Su inteligencia, según decía Ruiz, era una petrificación, en la cual se veían hasta tres ideas perfectamente conservadas, duras o inmutables como las formas fósiles que un tiempo fueron seres vivos. No tenía vanidad sino para suponerse amigo de célebres personajes, y decía: «Cuando Fermín Caballero y yo nos conocimos en Barajas de Melo...» o bien: «D. Martín me contó tal o cual cosa...», «D. Antonio González me quiso llevar a Londres cuando fue a la embajada»...

Era hombre de gran sobriedad, enemigo de las bebidas espirituosas y aun de la horchata de cepas; muy inteligente en aguas; de estos catadores de manantiales que distinguen con admirable paladar el agua de la fuente del Berro de la de Alcubilla, y encuentran diferencias notables entre la de la Encarnación y la del Retiro.
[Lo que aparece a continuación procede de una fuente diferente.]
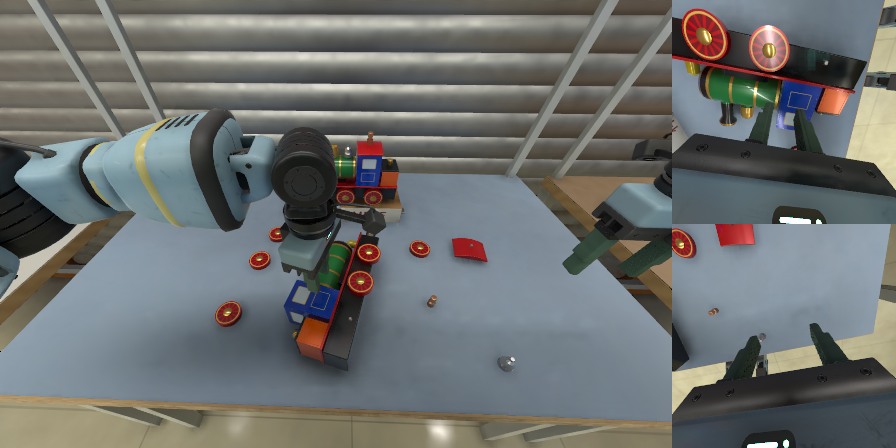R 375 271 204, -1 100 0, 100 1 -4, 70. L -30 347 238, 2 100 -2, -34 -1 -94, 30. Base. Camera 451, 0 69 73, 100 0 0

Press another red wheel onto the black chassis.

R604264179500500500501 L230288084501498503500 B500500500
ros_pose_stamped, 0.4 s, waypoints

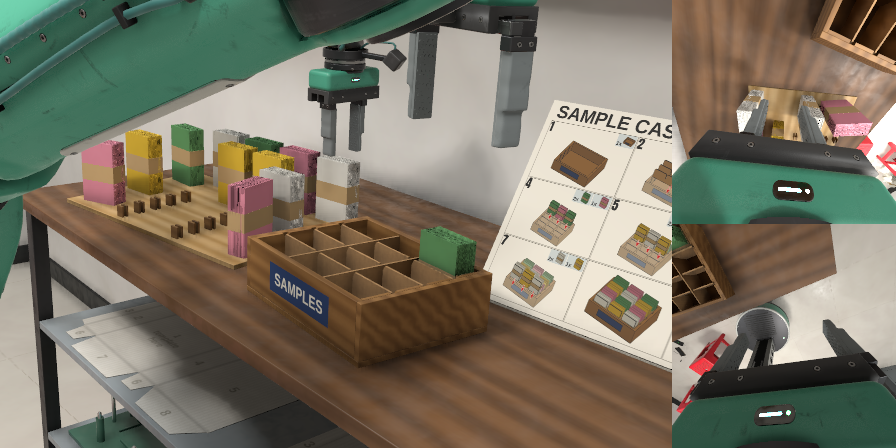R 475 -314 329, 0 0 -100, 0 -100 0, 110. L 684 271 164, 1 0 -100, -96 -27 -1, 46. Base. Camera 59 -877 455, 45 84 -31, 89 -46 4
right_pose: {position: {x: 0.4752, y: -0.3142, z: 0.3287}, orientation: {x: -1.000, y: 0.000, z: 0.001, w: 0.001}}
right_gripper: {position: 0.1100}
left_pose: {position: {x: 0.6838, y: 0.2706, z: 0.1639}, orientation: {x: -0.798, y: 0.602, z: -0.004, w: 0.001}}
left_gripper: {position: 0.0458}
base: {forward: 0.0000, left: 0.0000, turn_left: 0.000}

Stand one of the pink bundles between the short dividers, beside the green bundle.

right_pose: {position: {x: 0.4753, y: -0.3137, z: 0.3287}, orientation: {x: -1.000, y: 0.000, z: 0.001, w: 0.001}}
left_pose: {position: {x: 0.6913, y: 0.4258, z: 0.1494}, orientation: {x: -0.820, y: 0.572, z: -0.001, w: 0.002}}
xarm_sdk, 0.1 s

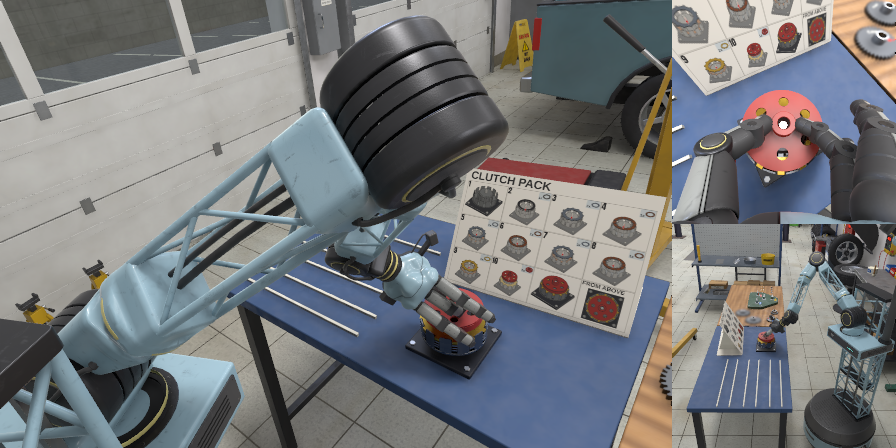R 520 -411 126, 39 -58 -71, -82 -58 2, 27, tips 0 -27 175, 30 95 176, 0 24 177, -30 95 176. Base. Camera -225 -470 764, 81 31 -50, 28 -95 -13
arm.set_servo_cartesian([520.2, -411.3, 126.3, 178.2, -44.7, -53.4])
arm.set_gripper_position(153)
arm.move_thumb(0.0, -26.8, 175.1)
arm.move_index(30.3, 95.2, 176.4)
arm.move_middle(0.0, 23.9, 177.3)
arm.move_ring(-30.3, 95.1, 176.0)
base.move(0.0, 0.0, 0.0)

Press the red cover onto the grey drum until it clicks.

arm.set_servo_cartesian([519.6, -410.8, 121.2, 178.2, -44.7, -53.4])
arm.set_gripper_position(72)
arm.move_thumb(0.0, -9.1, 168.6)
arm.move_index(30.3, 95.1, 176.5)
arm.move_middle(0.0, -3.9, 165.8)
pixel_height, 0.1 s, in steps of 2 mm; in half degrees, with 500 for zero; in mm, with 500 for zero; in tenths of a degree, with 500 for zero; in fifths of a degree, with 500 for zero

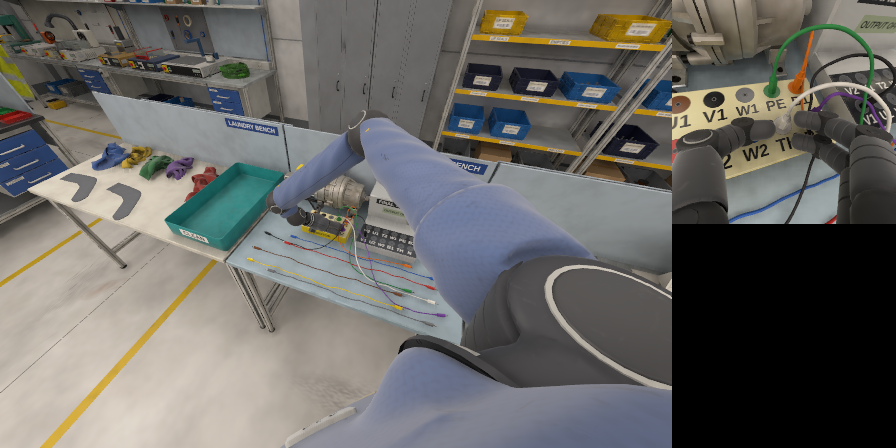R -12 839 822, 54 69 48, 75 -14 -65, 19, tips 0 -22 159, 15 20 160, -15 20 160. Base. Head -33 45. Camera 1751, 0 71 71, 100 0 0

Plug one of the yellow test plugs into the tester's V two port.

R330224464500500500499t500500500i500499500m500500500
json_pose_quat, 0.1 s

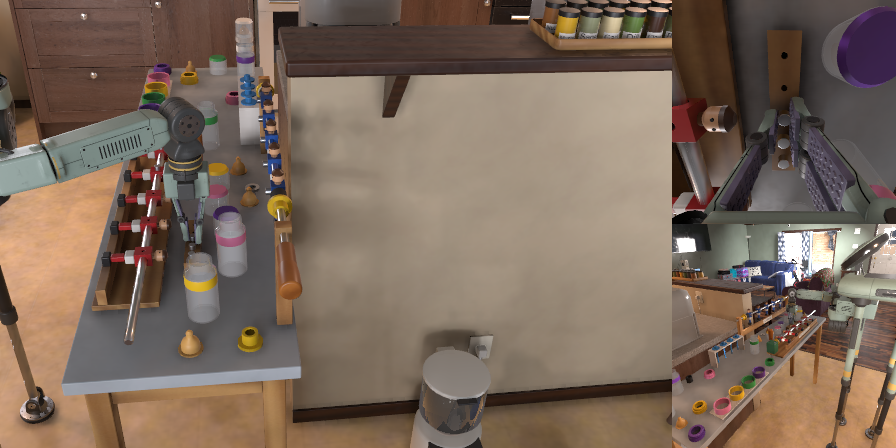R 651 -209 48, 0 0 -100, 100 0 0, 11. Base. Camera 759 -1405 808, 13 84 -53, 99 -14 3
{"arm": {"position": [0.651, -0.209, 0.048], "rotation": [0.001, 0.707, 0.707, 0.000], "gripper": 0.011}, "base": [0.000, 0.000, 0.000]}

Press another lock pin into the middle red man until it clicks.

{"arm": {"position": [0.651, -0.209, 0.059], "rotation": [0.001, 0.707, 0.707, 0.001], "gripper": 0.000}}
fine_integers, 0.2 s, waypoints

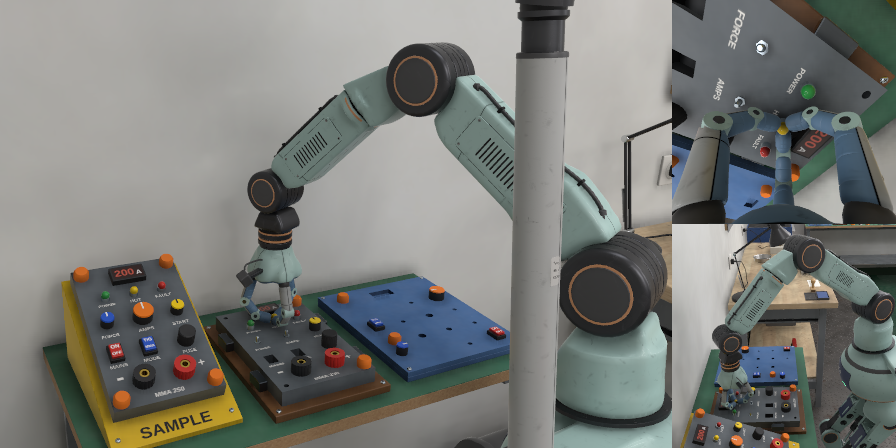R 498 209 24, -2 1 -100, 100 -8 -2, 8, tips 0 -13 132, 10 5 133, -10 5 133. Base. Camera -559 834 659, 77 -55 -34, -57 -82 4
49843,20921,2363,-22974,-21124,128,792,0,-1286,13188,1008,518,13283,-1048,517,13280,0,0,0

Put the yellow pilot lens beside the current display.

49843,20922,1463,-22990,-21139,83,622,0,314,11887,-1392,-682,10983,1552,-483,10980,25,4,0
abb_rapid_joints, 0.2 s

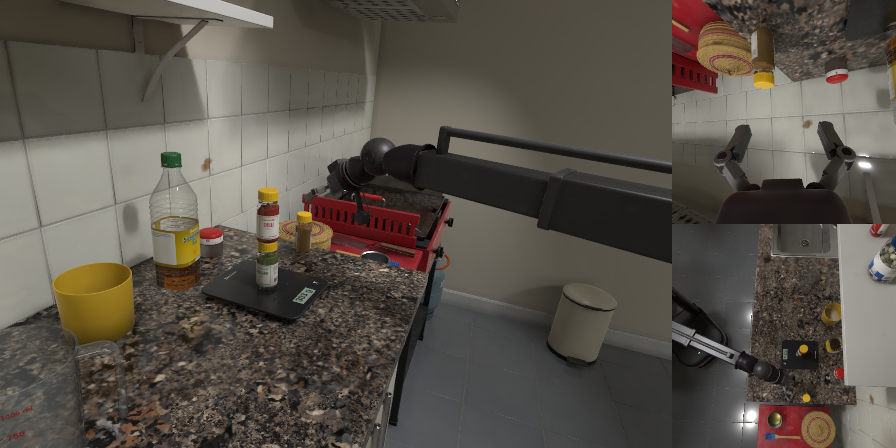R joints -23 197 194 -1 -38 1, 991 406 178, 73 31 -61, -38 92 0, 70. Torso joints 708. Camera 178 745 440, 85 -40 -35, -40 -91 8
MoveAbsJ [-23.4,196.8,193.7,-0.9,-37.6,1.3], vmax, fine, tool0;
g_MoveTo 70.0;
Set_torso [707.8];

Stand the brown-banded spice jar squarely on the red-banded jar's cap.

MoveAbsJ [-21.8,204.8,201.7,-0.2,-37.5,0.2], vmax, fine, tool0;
Así, en días señalados, se le veía descender al Prado y tomar asiento en el banquillo de una aguadora, de quien era parroquiano, y allí hacerse servir un gran vaso de Cibeles o el Berro, el cual iba bebiendo a sorbos, paladeándolo y gustándolo con más chasqueteo de lengua que si fuera manzanilla de Sanlúcar o amontillado de treinta años. Su pericia en esta materia, con doctas aplicaciones a la Geografía, se mostraba siempre que en su presencia se hablaba de viajes por pueblos o ciudades famosas. Él ilustraba las discusiones diciendo: «¡Oh, Bustarviejo!... ¡pueblo de muy buenas aguas!» y otras veces su desdén de todo lo extranjero encontraba ocasión de enaltecer la patria de este modo: «¡Bah, París!... pueblo donde no se puede beber un triste vaso de agua...».

Desde su edición pequeña de Las Novedades observaba el movimiento político, sin comprender de él más que la superficie bullanguera y la palabrería rutinaria. A veces hallaba en su diario alguna cosa ininteligible, algo que era como los escalofríos y el amargor de boca del cuerpo social y síntoma de su escondida fiebre. Entonces se llevaba el dedo a la frente, afectaba penetración, y risueño, borracho de agua, decía a su consorte:

«Saturna: ¡qué cosas escriben estos haraganes para hacer reír a la gente!».